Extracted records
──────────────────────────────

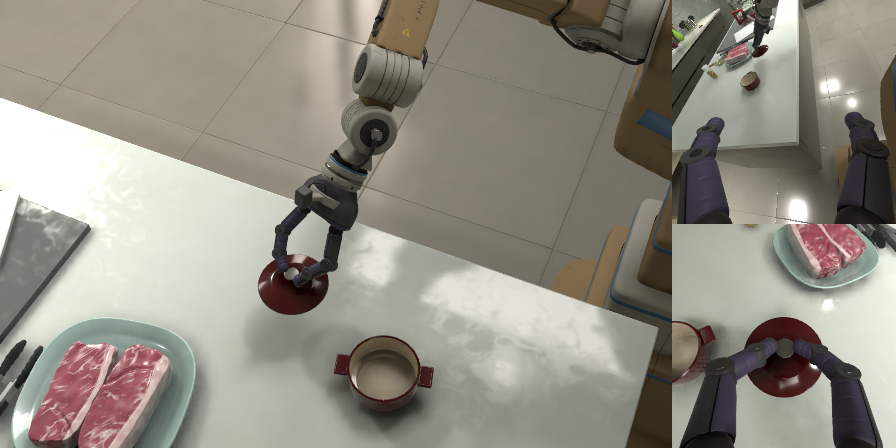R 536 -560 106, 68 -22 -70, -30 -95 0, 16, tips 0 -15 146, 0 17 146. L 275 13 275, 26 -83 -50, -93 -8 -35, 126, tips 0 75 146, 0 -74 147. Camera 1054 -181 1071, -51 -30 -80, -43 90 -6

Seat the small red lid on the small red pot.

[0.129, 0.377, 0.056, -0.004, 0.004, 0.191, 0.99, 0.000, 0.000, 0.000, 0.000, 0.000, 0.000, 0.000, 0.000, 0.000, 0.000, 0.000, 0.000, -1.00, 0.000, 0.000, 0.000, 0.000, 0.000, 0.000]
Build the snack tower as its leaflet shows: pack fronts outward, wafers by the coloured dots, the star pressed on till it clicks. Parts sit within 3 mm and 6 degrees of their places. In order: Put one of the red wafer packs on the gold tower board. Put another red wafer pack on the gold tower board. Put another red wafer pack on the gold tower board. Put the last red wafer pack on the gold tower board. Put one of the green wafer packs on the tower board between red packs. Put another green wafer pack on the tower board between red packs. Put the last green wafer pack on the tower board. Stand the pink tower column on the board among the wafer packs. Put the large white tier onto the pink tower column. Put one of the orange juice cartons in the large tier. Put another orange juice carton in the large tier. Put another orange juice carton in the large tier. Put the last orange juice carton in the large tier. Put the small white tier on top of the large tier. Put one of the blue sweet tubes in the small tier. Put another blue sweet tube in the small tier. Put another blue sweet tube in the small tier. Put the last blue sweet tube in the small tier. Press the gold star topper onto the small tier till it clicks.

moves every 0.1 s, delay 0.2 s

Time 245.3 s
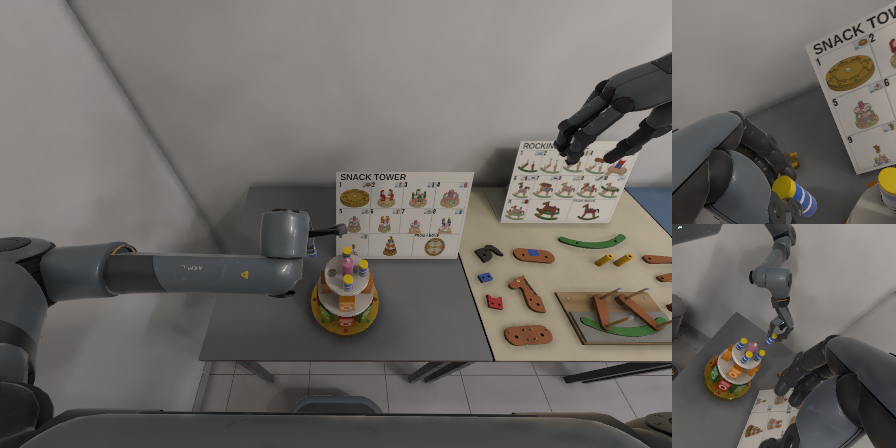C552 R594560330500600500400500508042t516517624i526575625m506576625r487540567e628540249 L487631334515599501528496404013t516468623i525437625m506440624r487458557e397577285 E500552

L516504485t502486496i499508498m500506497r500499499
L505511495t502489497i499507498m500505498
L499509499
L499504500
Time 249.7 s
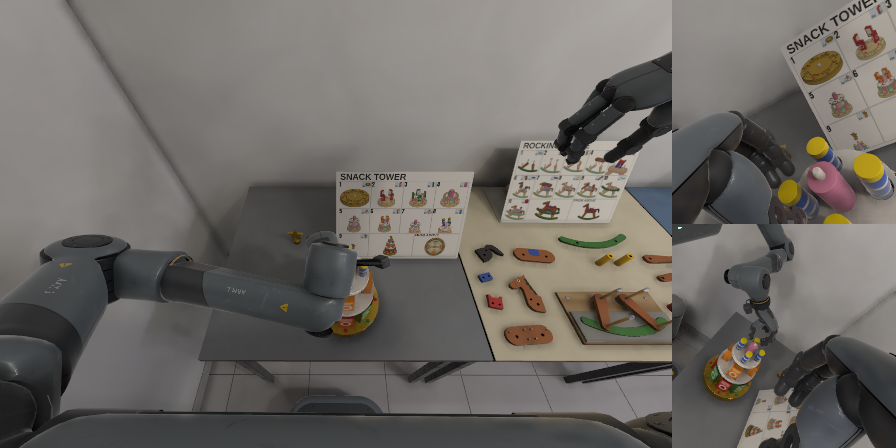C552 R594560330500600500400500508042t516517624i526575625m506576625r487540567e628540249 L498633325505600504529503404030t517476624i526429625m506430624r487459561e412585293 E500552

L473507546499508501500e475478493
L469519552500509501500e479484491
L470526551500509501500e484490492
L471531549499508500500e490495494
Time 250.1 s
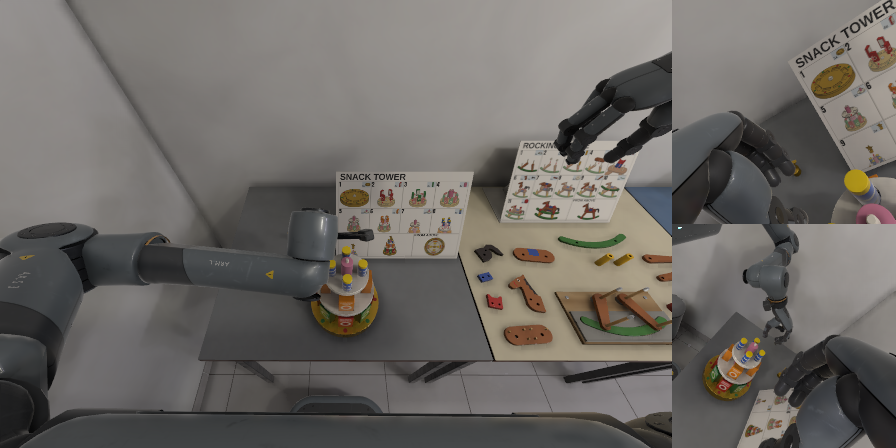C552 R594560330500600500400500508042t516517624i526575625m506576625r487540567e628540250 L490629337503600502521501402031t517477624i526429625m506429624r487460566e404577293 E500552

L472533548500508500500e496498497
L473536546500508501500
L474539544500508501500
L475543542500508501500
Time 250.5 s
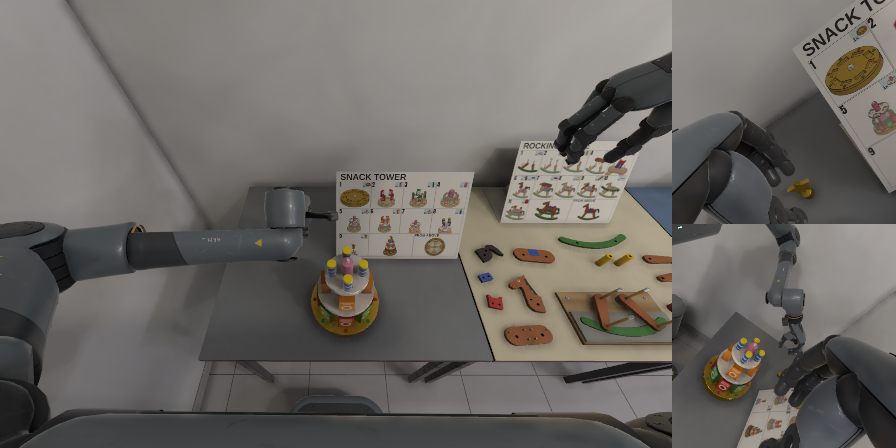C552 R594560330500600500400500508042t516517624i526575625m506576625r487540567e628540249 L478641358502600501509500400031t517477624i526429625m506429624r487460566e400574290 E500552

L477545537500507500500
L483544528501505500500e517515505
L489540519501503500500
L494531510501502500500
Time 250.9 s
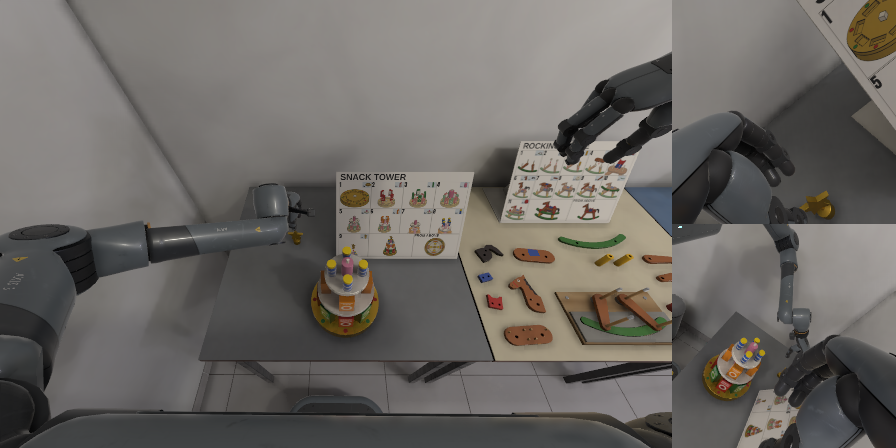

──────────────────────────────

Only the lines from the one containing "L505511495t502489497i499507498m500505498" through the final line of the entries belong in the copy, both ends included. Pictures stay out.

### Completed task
L505511495t502489497i499507498m500505498
L499509499
L499504500
Time 249.7 s
C552 R594560330500600500400500508042t516517624i526575625m506576625r487540567e628540249 L498633325505600504529503404030t517476624i526429625m506430624r487459561e412585293 E500552

L473507546499508501500e475478493
L469519552500509501500e479484491
L470526551500509501500e484490492
L471531549499508500500e490495494
Time 250.1 s
C552 R594560330500600500400500508042t516517624i526575625m506576625r487540567e628540250 L490629337503600502521501402031t517477624i526429625m506429624r487460566e404577293 E500552

L472533548500508500500e496498497
L473536546500508501500
L474539544500508501500
L475543542500508501500
Time 250.5 s
C552 R594560330500600500400500508042t516517624i526575625m506576625r487540567e628540249 L478641358502600501509500400031t517477624i526429625m506429624r487460566e400574290 E500552

L477545537500507500500
L483544528501505500500e517515505
L489540519501503500500
L494531510501502500500
Time 250.9 s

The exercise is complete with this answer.